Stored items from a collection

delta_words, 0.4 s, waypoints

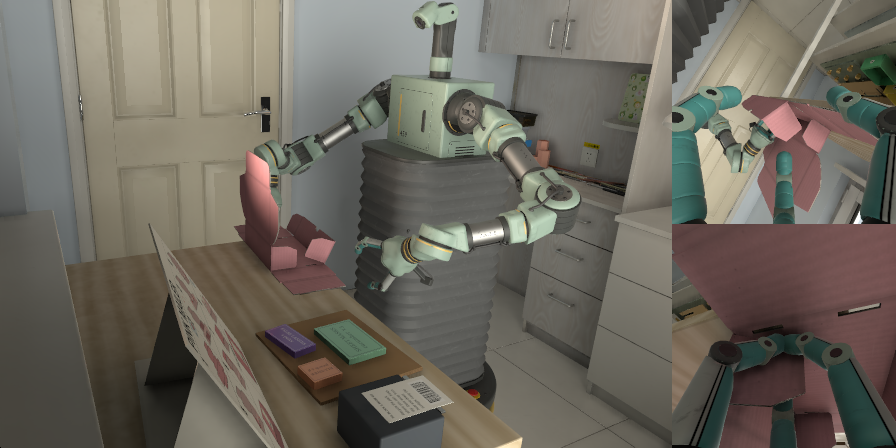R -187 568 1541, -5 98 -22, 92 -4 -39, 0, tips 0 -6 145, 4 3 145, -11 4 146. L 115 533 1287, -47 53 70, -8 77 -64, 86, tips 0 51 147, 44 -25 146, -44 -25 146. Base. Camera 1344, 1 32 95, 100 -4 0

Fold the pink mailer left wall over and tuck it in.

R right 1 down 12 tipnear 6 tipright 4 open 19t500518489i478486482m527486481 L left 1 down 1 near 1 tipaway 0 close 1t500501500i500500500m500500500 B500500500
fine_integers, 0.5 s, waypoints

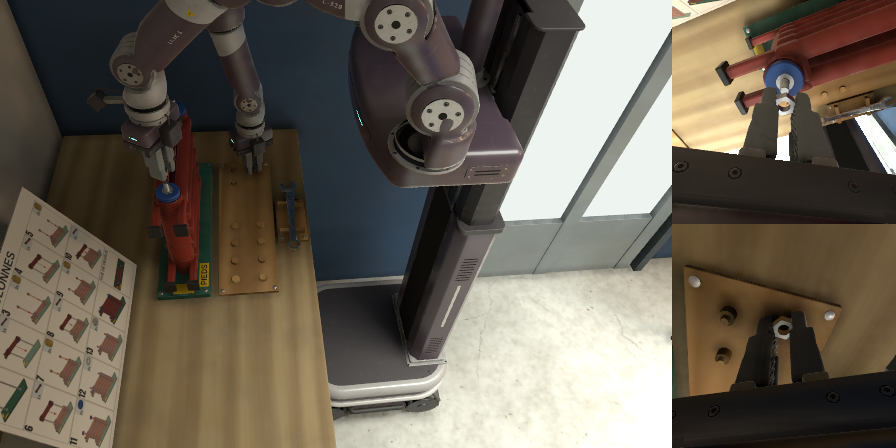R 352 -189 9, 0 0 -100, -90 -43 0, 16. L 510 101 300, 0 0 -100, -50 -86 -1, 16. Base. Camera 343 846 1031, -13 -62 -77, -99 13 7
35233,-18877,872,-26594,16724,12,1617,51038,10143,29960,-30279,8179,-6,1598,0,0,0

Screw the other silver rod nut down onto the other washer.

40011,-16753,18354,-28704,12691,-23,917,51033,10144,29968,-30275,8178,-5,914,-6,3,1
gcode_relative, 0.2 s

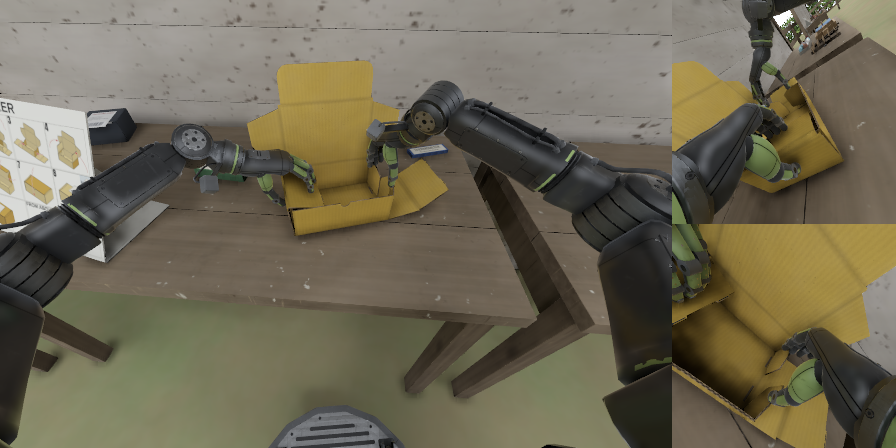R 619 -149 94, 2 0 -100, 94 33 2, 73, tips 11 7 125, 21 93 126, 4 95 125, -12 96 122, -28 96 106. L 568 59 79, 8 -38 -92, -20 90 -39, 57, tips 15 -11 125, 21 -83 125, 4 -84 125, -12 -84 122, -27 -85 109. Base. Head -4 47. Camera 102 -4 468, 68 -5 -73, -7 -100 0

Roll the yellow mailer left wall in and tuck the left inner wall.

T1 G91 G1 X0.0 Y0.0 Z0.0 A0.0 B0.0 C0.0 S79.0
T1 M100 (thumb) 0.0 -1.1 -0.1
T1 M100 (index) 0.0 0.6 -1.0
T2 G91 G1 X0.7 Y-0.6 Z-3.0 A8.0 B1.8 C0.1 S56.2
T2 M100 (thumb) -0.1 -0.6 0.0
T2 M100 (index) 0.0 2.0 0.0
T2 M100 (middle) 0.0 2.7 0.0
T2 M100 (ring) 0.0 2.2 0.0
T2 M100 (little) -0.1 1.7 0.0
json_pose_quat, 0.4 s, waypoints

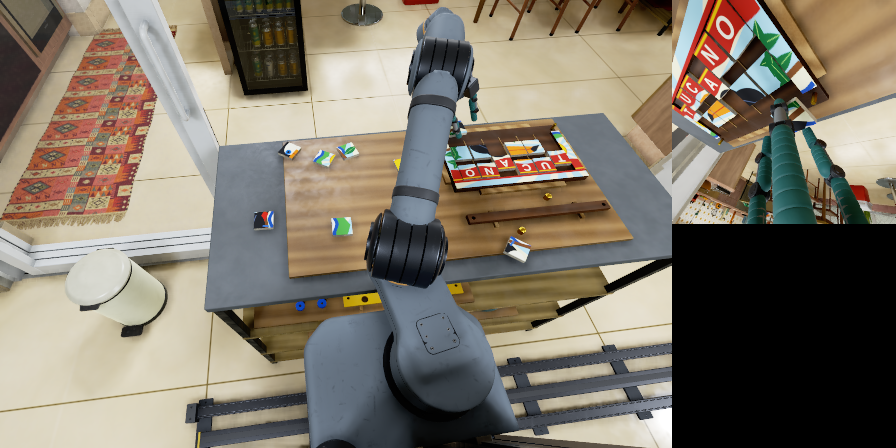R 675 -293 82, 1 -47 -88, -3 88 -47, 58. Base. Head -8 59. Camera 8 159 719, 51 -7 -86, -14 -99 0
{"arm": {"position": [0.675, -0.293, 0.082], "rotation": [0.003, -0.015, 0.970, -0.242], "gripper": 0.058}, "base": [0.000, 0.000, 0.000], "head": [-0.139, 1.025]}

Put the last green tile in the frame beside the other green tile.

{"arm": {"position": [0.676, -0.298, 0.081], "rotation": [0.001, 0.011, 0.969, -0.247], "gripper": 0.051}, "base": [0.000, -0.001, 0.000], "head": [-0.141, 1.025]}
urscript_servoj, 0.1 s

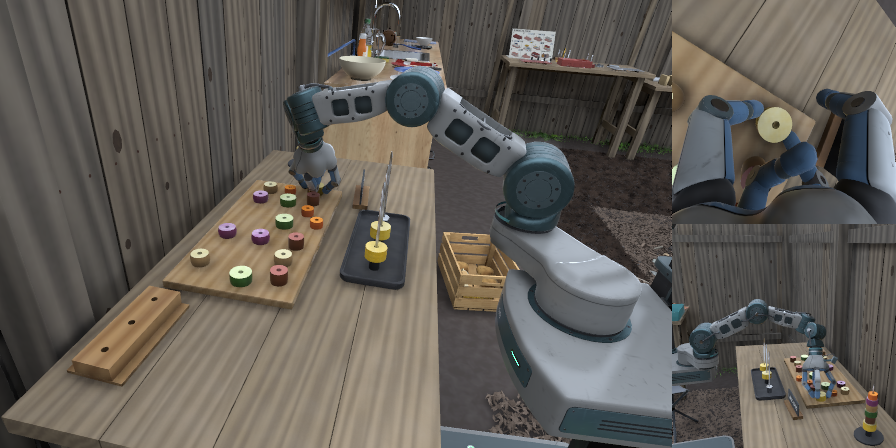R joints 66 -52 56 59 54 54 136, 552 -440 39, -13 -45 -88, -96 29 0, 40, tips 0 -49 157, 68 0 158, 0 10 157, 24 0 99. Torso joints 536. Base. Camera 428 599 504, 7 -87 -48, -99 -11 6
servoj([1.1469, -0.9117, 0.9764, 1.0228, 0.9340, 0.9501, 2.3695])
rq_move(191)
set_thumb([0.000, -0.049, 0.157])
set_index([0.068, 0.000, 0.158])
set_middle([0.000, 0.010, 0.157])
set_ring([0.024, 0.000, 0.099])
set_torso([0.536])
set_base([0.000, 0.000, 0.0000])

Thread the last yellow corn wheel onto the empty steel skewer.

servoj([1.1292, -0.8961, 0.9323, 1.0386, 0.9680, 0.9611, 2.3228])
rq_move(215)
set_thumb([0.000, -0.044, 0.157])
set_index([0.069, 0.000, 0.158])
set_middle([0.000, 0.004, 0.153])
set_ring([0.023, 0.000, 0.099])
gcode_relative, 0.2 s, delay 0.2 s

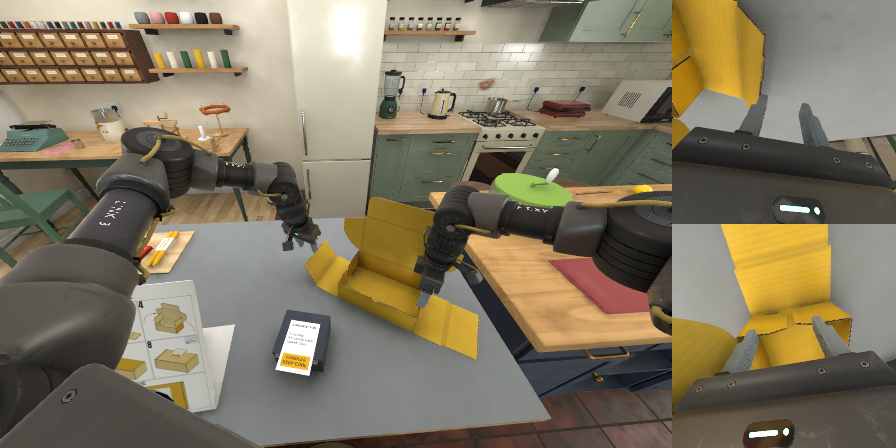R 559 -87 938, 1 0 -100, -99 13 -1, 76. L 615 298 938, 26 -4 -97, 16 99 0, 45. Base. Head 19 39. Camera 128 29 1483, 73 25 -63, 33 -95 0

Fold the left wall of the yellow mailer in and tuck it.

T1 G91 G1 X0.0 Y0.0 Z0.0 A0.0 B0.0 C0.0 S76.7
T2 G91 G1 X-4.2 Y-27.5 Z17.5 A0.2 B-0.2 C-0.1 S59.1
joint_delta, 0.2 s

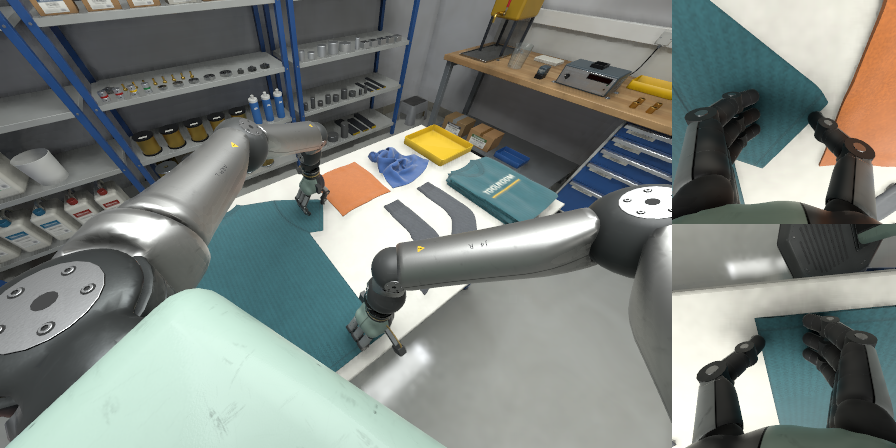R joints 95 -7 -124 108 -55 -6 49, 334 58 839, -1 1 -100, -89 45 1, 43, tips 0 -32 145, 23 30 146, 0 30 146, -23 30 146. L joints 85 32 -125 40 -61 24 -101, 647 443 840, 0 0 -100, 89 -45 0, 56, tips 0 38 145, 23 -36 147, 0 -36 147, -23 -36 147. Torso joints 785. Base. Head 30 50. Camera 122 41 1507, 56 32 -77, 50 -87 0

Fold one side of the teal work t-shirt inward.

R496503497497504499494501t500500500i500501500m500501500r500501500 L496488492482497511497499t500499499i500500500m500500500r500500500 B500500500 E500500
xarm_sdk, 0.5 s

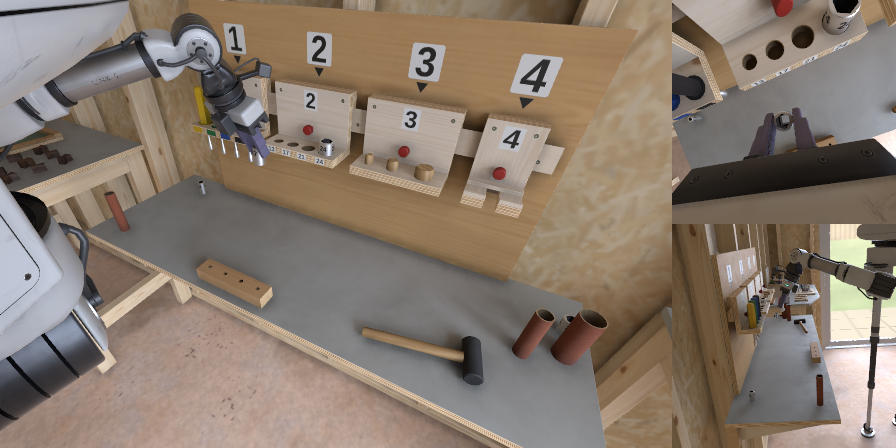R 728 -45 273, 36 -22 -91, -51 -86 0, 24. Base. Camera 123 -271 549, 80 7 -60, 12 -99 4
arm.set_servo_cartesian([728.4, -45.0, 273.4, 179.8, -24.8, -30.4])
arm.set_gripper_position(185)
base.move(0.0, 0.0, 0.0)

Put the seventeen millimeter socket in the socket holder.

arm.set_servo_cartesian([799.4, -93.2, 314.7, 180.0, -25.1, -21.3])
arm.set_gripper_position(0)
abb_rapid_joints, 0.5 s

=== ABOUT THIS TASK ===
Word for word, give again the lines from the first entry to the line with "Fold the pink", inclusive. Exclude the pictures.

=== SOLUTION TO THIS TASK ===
delta_words, 0.4 s, waypoints

R -187 568 1541, -5 98 -22, 92 -4 -39, 0, tips 0 -6 145, 4 3 145, -11 4 146. L 115 533 1287, -47 53 70, -8 77 -64, 86, tips 0 51 147, 44 -25 146, -44 -25 146. Base. Camera 1344, 1 32 95, 100 -4 0

Fold the pink mailer left wall over and tuck it in.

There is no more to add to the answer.